Feerlie Moonthana

Belum menuliskan informasi profilenya.

Selengkapnya
Navigasi Web

Dua Bentang Tikar Sembahyang

DUA BENTANG TIKAR SEMBAHYANG

Oleh : Feerlie Moonthana Indhra, S.Pd.M.MM.Pd.

......., bila ada cukup sisa

Jahitlah lembaran langit tadi untuk

Sepasang tikar sembahyang:

Sebentang untukku, yang masih belajar jadi imam

Sebentang untukmu, makmum yang paling kusayang.

(Dari puisi Hasan Aspahani; Dua Bentang Tikar Sembahyang).

Ayah menerima lamaranmu untukku karena kesalehan yang ia lihat membias lembab di setiap langkah dan lakumu. Akupun tak ragu sebab senyum santunmu dan tatap lembutmu sudah sedemikian rupa menyihirku.
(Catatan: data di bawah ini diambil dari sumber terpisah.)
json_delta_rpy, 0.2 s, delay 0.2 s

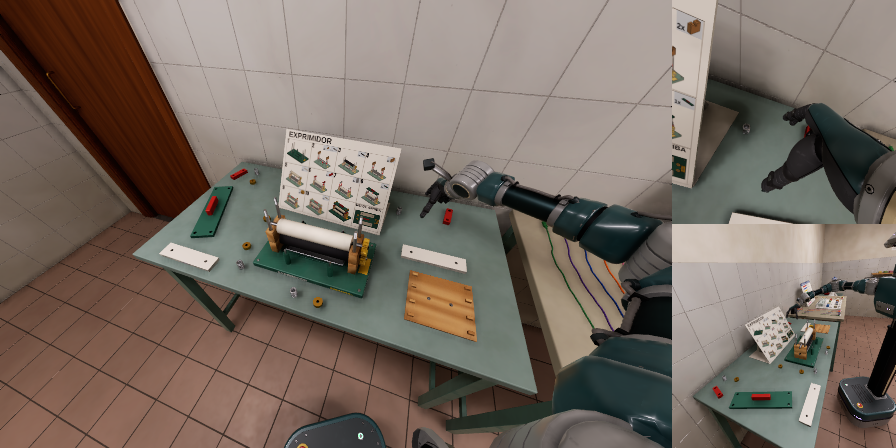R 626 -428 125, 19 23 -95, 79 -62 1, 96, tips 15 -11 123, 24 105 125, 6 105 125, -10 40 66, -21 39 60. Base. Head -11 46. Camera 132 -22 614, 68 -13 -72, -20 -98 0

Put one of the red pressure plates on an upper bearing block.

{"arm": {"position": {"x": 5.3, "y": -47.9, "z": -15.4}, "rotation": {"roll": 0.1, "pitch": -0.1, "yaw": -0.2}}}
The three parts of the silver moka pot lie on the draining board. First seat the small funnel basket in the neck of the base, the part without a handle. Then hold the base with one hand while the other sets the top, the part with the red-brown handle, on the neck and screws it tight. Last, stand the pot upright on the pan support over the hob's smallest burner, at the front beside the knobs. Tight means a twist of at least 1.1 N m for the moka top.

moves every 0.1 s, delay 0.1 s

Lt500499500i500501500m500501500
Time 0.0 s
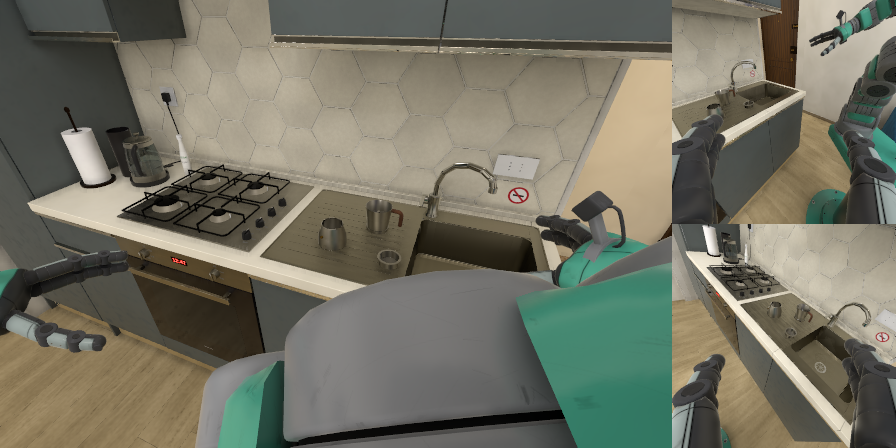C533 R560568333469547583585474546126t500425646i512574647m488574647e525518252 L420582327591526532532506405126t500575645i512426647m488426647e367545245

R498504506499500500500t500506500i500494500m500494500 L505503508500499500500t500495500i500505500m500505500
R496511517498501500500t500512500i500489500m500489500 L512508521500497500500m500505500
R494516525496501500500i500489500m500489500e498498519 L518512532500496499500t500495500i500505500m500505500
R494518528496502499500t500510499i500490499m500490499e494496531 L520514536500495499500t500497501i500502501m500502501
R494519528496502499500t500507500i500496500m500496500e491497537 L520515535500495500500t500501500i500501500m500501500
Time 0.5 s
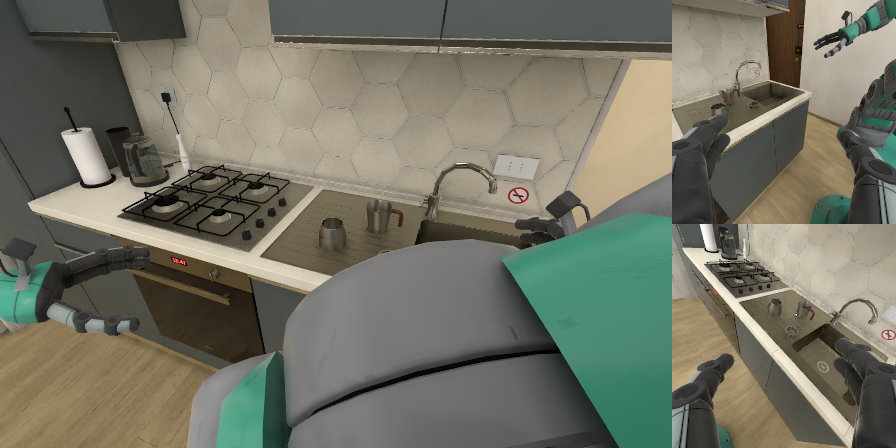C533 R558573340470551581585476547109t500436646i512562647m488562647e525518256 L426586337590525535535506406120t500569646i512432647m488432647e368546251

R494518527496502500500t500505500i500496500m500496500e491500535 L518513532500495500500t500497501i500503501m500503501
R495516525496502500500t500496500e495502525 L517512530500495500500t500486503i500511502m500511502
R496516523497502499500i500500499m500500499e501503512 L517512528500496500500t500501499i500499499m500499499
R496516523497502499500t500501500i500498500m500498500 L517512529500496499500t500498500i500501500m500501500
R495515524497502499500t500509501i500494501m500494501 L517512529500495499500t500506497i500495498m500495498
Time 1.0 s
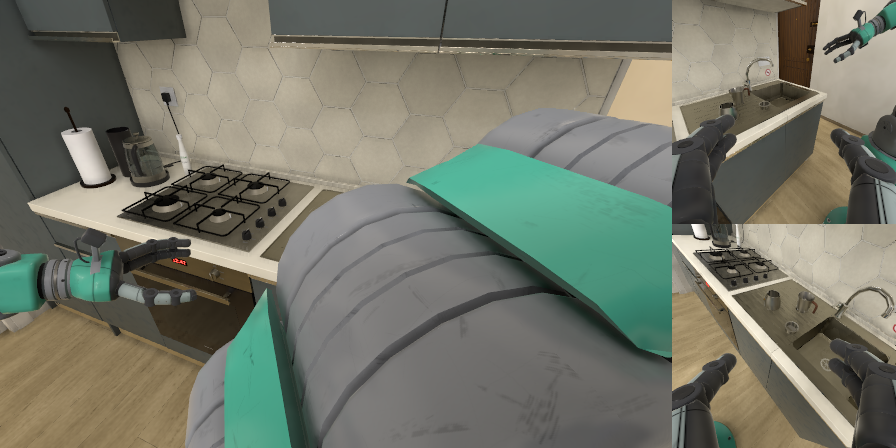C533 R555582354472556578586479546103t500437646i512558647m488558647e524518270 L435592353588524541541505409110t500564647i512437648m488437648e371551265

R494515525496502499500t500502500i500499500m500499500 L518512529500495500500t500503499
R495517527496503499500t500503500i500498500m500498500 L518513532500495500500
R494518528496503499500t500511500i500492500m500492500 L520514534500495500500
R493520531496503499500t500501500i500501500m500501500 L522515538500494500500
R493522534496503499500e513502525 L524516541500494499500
Kita memang tidak pernah dipertemukan waktu sebelumnya, namun takdir yang membuat sesuatu pasti dan tidak pernah kebetulan, menuntun derap jiwa kita untuk menyatu dalam satu prosesi walimahan sakral yang di baluri segala kesederhanaan dan telah mampu menitiskan keharuan yang dalam. Kucium sepenuh takzim punggung tanganmu sesudah ijab qabul di Jum’at pagi yang damai itu dan sepasang mukena kau persembahkan sebagai mahar putih, sesuci harapan kita.

Bahtera pertama kita yang mungil mulai berkayuh. Menempuh terang dan mendung. Menelusup ke danau tenang hingga laut yang sarat gelombang. Menembus sungai di rimbun belantara yang penuh rahasia. Tak sekalipun kau lepaskan hangat rengkuhmu di pundakku seperti tak sedetikpun kubiarkan renggang dekap eratku di pinggangmu. Seperti sembab rindu Adam kepada potongan rusuknya; Hawa, kita saling menepiskan gundah. Seperti gemuruh cinta di jantung Bilqis the Queen of Saba’ kepada Sulaiman, kita saling menumbuhkan kegembiraan. Selembut tulus kasih Muhammad terhadap Khadijah, kita saling belajar menangkap makna yang paling rahasia.

Aku memakmumimu sepenuh tunduk. Sebab hidup tak lain hamparan untuk melabuhkan ribuan ruku dan ribuan sujud. Di belakangmu aku belajar menerjemahkan dzikir pada untaian tasbih tulang unta yang dioleh-olehi ibumu dari Makkah, sesaat sebelum sepasang tanganku dan tanganmu serentak menadah gemetar ke langit kasih sayangNya Yang Maha.

Aduhai Kekasih dunia akhiratku. Penghulu rindu perjalanan hidup hingga matiku. Bahkan seluruh cinta yang penuh di kalbuku, serasa tak cukup membalas semua kebaikan yang sudah begitu ikhlas kau persembahkan. Begitu baiknya Tuhan, sebab telah mengirimmu ke pintu hari berbilang tahun yang lalu. Menghadiahi aku seorang imam berhati santun, yang akan menuntun langkah tertatihku meretas ombak, badai dan gelombang.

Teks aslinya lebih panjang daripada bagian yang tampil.